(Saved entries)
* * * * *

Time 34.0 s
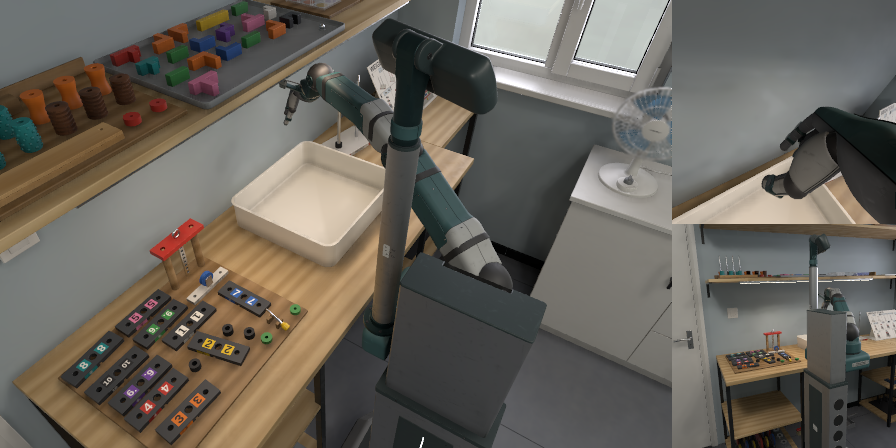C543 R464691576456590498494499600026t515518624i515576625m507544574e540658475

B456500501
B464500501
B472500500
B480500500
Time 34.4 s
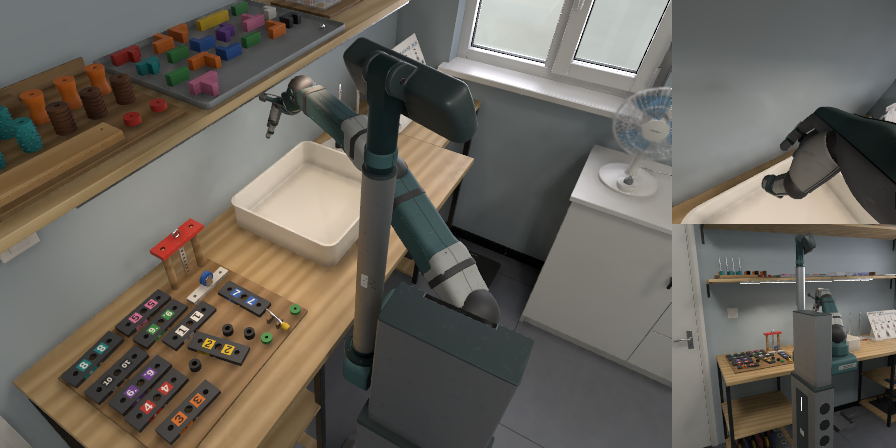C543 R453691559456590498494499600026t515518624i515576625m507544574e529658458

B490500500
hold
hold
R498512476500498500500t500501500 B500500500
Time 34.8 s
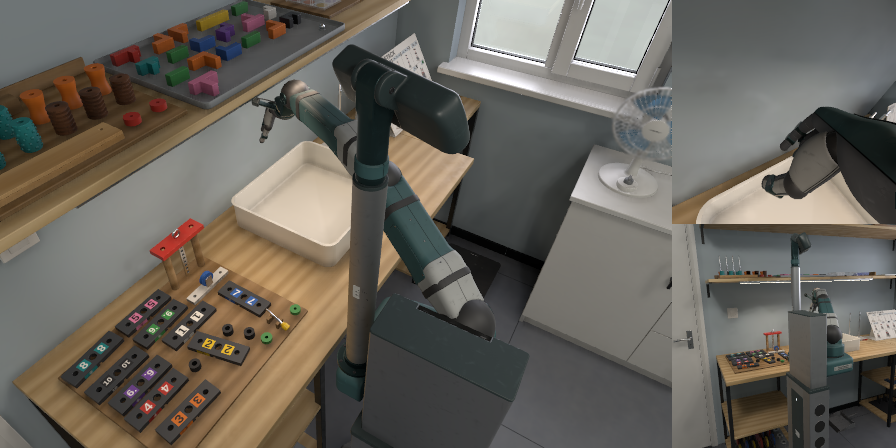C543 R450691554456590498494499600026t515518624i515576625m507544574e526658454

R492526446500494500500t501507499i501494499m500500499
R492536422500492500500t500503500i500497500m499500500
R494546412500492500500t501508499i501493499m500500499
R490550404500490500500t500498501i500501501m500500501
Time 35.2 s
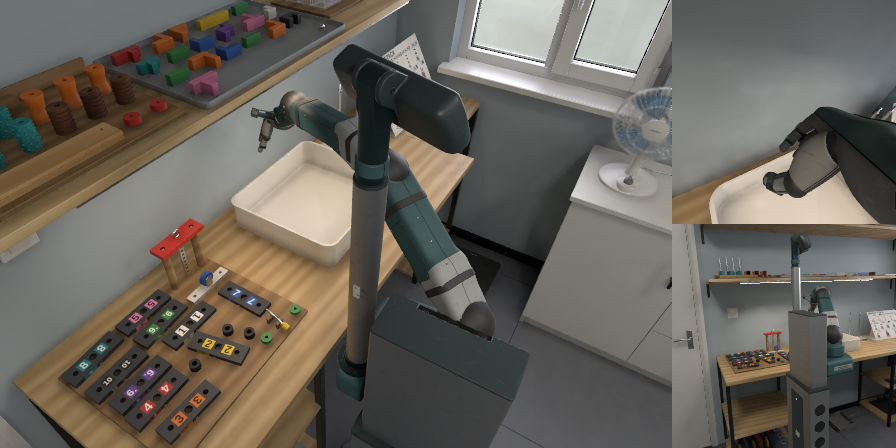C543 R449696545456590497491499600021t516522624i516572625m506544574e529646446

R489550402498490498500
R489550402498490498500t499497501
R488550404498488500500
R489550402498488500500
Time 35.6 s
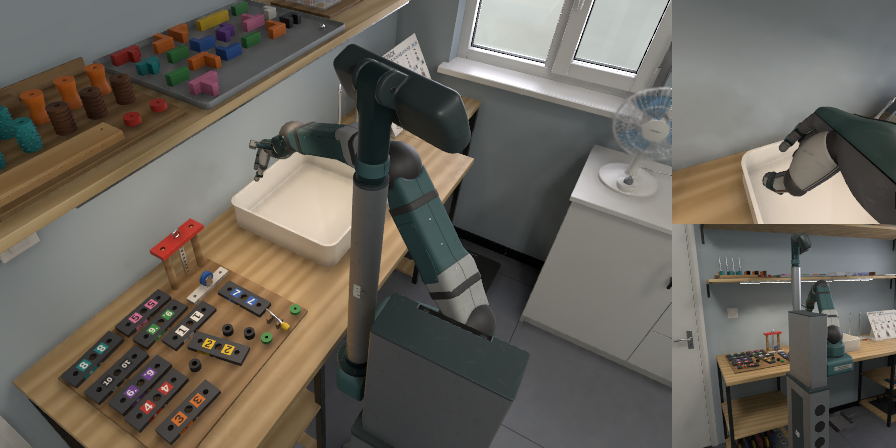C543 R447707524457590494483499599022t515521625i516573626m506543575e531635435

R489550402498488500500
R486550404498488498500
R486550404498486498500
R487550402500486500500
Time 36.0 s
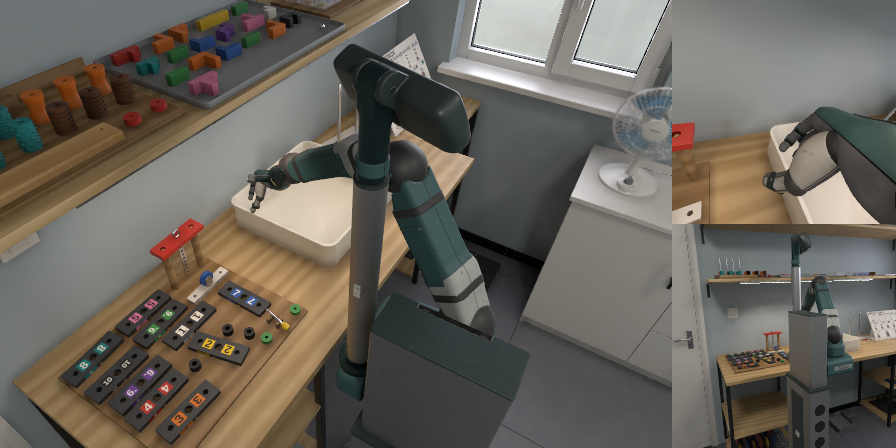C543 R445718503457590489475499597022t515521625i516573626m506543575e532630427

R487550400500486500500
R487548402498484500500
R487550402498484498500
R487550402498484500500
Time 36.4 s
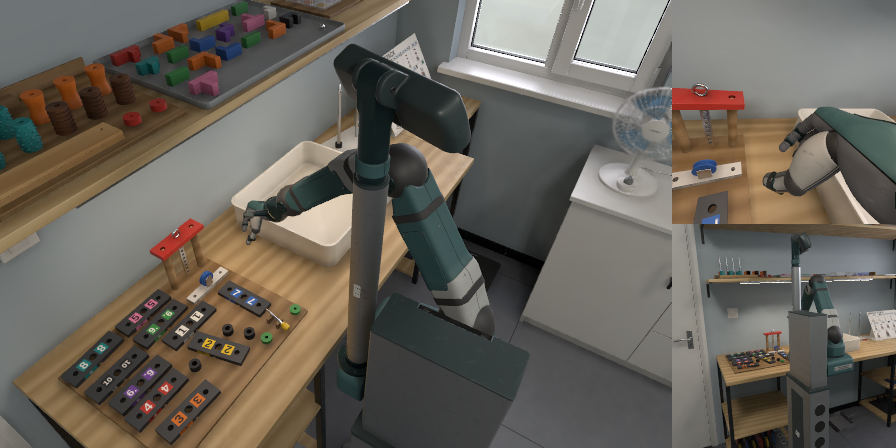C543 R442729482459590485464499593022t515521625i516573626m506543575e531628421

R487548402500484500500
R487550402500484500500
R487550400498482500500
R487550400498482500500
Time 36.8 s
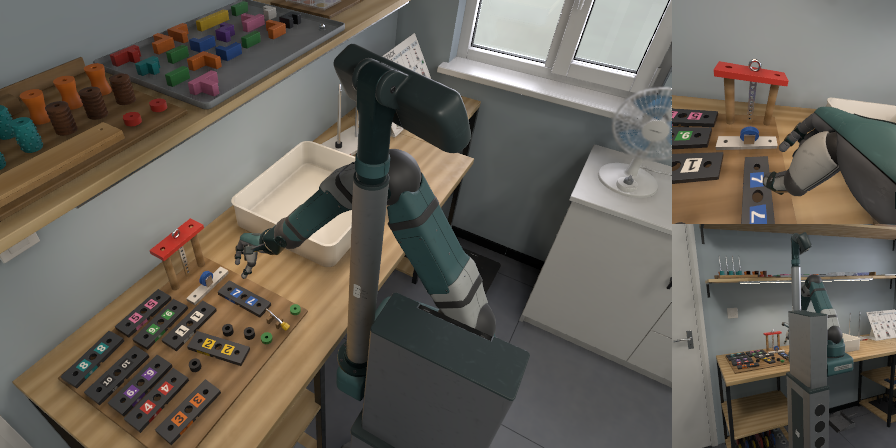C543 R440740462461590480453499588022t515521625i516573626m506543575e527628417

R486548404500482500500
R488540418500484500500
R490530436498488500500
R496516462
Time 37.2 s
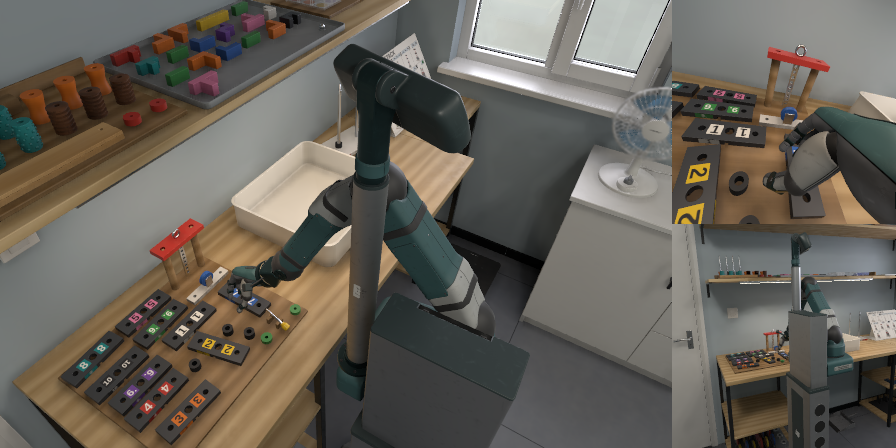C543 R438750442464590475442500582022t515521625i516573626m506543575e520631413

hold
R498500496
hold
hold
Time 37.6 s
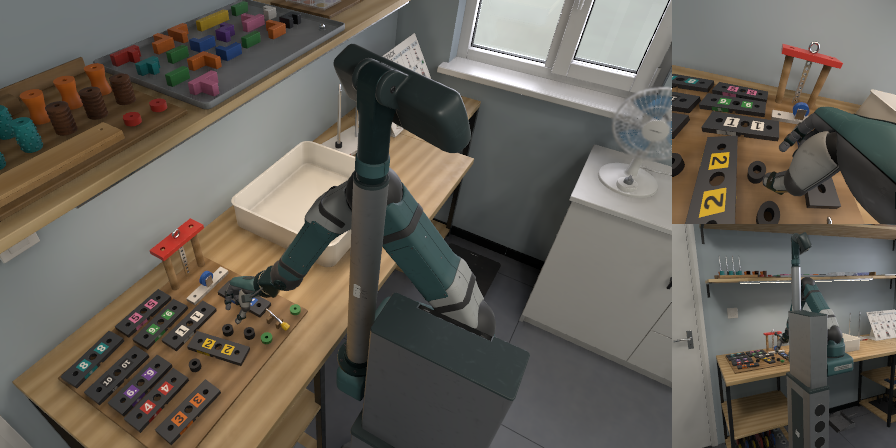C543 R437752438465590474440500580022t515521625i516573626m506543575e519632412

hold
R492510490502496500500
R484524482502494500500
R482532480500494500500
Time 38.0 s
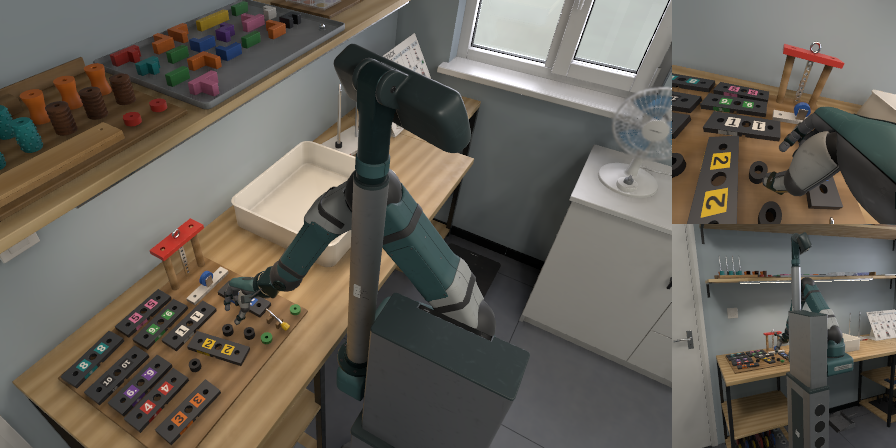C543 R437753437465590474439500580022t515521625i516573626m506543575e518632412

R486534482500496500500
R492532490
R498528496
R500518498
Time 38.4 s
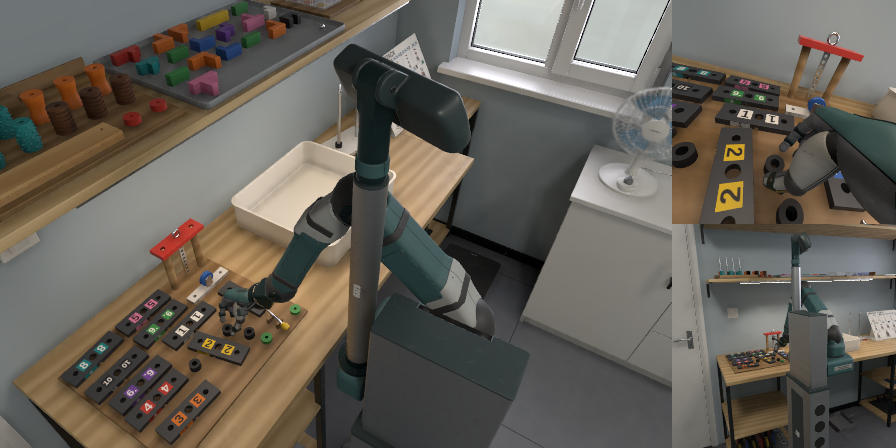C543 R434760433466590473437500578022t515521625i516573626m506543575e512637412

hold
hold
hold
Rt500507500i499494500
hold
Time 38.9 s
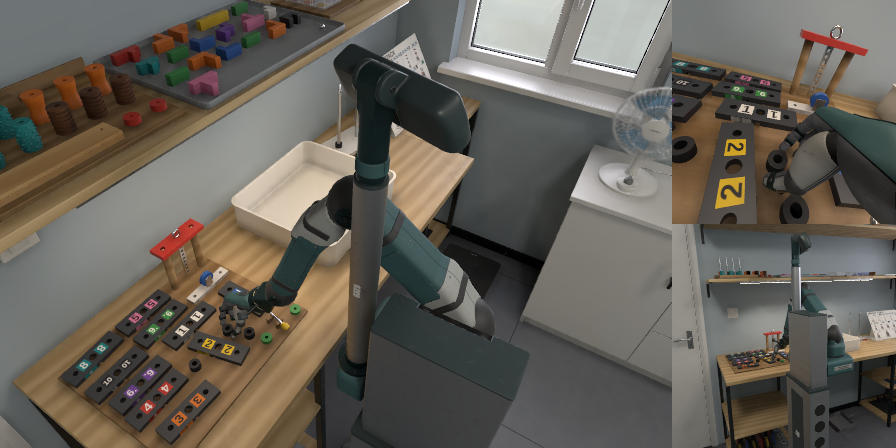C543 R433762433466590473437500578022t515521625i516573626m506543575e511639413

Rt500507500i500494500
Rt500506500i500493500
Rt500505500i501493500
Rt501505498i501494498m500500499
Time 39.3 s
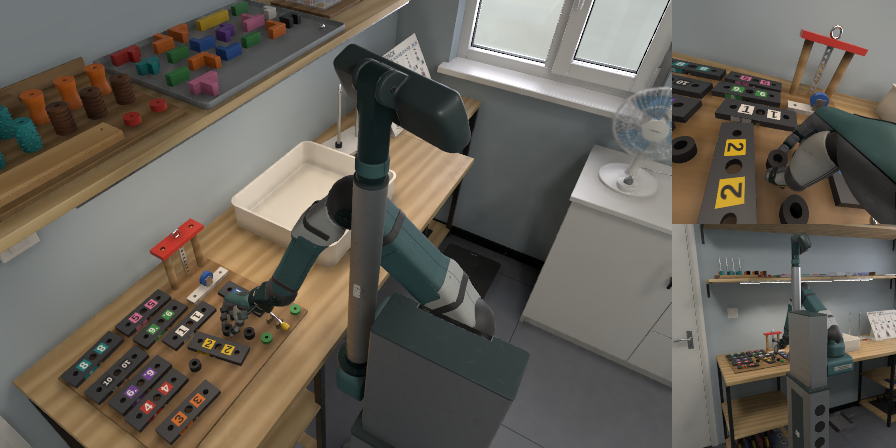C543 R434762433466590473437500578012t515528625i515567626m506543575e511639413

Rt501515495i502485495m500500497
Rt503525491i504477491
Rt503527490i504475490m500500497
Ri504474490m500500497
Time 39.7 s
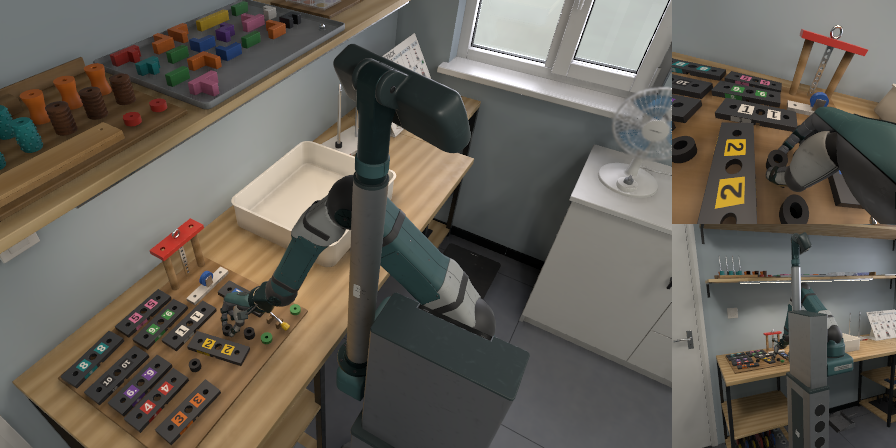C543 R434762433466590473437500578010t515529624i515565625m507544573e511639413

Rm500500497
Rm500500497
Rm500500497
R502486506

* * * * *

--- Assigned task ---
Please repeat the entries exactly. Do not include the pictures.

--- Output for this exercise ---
Time 34.0 s
C543 R464691576456590498494499600026t515518624i515576625m507544574e540658475

B456500501
B464500501
B472500500
B480500500
Time 34.4 s
C543 R453691559456590498494499600026t515518624i515576625m507544574e529658458

B490500500
hold
hold
R498512476500498500500t500501500 B500500500
Time 34.8 s
C543 R450691554456590498494499600026t515518624i515576625m507544574e526658454

R492526446500494500500t501507499i501494499m500500499
R492536422500492500500t500503500i500497500m499500500
R494546412500492500500t501508499i501493499m500500499
R490550404500490500500t500498501i500501501m500500501
Time 35.2 s
C543 R449696545456590497491499600021t516522624i516572625m506544574e529646446

R489550402498490498500
R489550402498490498500t499497501
R488550404498488500500
R489550402498488500500
Time 35.6 s
C543 R447707524457590494483499599022t515521625i516573626m506543575e531635435

R489550402498488500500
R486550404498488498500
R486550404498486498500
R487550402500486500500
Time 36.0 s
C543 R445718503457590489475499597022t515521625i516573626m506543575e532630427

R487550400500486500500
R487548402498484500500
R487550402498484498500
R487550402498484500500
Time 36.4 s
C543 R442729482459590485464499593022t515521625i516573626m506543575e531628421

R487548402500484500500
R487550402500484500500
R487550400498482500500
R487550400498482500500
Time 36.8 s
C543 R440740462461590480453499588022t515521625i516573626m506543575e527628417

R486548404500482500500
R488540418500484500500
R490530436498488500500
R496516462
Time 37.2 s
C543 R438750442464590475442500582022t515521625i516573626m506543575e520631413

hold
R498500496
hold
hold
Time 37.6 s
C543 R437752438465590474440500580022t515521625i516573626m506543575e519632412

hold
R492510490502496500500
R484524482502494500500
R482532480500494500500
Time 38.0 s
C543 R437753437465590474439500580022t515521625i516573626m506543575e518632412

R486534482500496500500
R492532490
R498528496
R500518498
Time 38.4 s
C543 R434760433466590473437500578022t515521625i516573626m506543575e512637412

hold
hold
hold
Rt500507500i499494500
hold
Time 38.9 s
C543 R433762433466590473437500578022t515521625i516573626m506543575e511639413

Rt500507500i500494500
Rt500506500i500493500
Rt500505500i501493500
Rt501505498i501494498m500500499
Time 39.3 s
C543 R434762433466590473437500578012t515528625i515567626m506543575e511639413

Rt501515495i502485495m500500497
Rt503525491i504477491
Rt503527490i504475490m500500497
Ri504474490m500500497
Time 39.7 s
C543 R434762433466590473437500578010t515529624i515565625m507544573e511639413

Rm500500497
Rm500500497
Rm500500497
R502486506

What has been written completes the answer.